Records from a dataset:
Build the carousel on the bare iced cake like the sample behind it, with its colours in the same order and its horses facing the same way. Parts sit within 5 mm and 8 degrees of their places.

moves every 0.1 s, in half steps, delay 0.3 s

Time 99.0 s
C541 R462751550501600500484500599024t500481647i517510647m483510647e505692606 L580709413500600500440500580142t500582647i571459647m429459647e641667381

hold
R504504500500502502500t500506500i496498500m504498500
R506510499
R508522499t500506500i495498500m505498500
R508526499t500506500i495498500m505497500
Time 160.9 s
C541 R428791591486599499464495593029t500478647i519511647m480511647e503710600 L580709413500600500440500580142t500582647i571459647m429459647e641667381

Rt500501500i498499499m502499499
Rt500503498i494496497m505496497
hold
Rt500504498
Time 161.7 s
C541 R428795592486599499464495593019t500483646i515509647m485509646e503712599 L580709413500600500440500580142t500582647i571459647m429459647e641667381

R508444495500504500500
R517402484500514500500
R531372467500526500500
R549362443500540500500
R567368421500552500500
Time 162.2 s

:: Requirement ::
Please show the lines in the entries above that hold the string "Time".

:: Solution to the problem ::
Time 99.0 s
Time 160.9 s
Time 161.7 s
Time 162.2 s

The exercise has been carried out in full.